From c9bd27c108e87ddb496f552f1a7570a9f47a2c54 Mon Sep 17 00:00:00 2001
From: Benjamin Naecker <ben@oxide.computer>
Date: Thu, 11 Jul 2024 15:51:52 +0000
Subject: [PATCH 2/2] Review feedback

- Rename error variant for clarity
- Comment on deletion batch size
---
 oximeter/db/src/client/mod.rs | 5 ++++-
 oximeter/db/src/lib.rs        | 2 +-
 2 files changed, 5 insertions(+), 2 deletions(-)

diff --git a/oximeter/db/src/client/mod.rs b/oximeter/db/src/client/mod.rs
index 8650dc1c76..364c1ec46c 100644
--- a/oximeter/db/src/client/mod.rs
+++ b/oximeter/db/src/client/mod.rs
@@ -1001,6 +1001,9 @@ impl Client {
             })
             .await?;
 
+        // This size is arbitrary, and just something to avoid enormous requests
+        // to ClickHouse. It's unlikely that we'll hit this in practice anyway,
+        // given that we have far fewer than 1000 timeseries today.

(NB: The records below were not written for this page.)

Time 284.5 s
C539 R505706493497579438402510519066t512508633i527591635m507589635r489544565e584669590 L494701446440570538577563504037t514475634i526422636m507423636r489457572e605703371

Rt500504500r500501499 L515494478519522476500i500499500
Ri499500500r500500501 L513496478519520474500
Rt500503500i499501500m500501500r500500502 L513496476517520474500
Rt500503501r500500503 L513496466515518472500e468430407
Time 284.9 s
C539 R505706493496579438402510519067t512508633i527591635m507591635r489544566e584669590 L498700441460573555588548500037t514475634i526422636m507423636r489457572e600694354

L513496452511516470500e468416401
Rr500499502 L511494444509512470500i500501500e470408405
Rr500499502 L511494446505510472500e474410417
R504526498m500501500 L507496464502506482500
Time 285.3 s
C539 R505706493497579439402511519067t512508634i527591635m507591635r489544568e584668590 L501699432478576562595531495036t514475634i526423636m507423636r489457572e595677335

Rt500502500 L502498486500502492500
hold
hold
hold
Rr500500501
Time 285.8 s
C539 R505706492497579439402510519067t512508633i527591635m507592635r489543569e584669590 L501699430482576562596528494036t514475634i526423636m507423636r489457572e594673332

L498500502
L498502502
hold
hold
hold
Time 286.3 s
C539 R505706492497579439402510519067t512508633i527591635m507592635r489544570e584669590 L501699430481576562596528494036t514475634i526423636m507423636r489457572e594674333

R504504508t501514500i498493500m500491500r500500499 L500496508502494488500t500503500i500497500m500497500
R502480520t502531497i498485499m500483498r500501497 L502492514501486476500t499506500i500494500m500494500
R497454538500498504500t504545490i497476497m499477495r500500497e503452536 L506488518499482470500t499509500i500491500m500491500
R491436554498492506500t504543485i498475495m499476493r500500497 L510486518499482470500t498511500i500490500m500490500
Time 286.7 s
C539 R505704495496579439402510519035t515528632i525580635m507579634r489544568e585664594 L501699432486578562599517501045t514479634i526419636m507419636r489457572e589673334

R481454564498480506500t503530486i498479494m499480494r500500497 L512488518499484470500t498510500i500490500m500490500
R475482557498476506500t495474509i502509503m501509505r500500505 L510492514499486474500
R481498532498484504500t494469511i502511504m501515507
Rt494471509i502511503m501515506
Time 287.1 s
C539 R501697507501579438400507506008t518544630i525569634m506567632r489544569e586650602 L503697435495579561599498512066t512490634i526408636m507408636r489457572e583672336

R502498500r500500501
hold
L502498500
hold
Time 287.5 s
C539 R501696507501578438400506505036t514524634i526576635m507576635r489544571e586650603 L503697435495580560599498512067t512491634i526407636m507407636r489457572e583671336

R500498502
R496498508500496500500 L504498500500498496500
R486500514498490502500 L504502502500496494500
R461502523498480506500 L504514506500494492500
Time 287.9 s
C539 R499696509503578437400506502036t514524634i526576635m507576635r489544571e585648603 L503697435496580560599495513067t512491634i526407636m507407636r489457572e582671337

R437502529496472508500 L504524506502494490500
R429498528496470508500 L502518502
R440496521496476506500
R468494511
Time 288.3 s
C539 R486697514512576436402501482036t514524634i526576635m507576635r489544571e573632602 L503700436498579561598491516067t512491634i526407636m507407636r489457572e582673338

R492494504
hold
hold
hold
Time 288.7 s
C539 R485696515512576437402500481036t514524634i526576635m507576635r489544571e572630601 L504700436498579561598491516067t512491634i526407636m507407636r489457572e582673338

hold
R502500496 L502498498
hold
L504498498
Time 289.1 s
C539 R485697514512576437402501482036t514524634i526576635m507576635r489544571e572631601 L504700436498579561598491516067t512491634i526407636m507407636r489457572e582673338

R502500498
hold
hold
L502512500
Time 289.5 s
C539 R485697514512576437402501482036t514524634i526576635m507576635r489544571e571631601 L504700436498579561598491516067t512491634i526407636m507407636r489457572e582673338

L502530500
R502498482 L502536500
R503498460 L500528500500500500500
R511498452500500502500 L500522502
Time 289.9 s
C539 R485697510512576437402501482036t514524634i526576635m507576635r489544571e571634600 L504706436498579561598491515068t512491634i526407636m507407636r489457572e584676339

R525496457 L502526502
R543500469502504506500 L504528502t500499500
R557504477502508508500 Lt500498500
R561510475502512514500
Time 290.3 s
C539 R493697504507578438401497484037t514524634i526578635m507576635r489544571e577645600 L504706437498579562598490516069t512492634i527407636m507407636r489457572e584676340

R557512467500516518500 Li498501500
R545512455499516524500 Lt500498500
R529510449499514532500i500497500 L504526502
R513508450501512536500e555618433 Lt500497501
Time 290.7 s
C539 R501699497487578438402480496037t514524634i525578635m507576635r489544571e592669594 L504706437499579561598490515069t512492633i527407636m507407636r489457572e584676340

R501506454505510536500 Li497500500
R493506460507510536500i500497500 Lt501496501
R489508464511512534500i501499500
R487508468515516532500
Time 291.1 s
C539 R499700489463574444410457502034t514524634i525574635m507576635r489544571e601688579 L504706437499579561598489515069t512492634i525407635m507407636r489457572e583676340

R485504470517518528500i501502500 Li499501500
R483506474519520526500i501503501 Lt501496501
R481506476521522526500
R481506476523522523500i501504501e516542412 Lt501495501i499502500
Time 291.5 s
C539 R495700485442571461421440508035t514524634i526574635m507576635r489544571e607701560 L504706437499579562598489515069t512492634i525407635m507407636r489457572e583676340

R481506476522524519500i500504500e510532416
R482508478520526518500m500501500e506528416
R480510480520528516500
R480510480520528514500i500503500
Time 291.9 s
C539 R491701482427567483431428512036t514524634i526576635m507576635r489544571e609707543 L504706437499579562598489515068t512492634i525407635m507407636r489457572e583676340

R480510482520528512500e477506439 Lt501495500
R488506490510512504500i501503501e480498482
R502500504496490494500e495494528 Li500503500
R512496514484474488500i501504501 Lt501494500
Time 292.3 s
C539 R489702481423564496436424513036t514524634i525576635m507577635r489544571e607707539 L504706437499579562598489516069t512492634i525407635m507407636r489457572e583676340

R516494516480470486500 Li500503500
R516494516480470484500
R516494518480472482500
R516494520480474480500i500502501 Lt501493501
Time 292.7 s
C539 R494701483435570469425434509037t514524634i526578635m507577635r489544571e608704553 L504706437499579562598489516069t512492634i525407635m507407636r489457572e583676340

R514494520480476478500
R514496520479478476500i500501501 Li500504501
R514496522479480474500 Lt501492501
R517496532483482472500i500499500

         const DELETE_BATCH_SIZE: usize = 1000;
         let maybe_on_cluster = if replicated {
             format!("ON CLUSTER {}", crate::CLUSTER_NAME)
@@ -1056,7 +1059,7 @@ impl Client {
                 .map(|line| line.trim().parse().map_err(Error::from))
                 .collect(),
             Err(e) if e.kind() == ErrorKind::NotFound => Ok(vec![]),
-            Err(err) => Err(Error::ReadTimeseriesToDelete { err }),
+            Err(err) => Err(Error::ReadTimeseriesToDeleteFile { err }),
         }
     }
 
diff --git a/oximeter/db/src/lib.rs b/oximeter/db/src/lib.rs
index be71c7ecb9..123e4f15d4 100644
--- a/oximeter/db/src/lib.rs
+++ b/oximeter/db/src/lib.rs
@@ -139,7 +139,7 @@ pub enum Error {
     NonSequentialSchemaVersions,
 
     #[error("Could not read timeseries_to_delete file")]
-    ReadTimeseriesToDelete {
+    ReadTimeseriesToDeleteFile {
         #[source]
         err: io::Error,
     },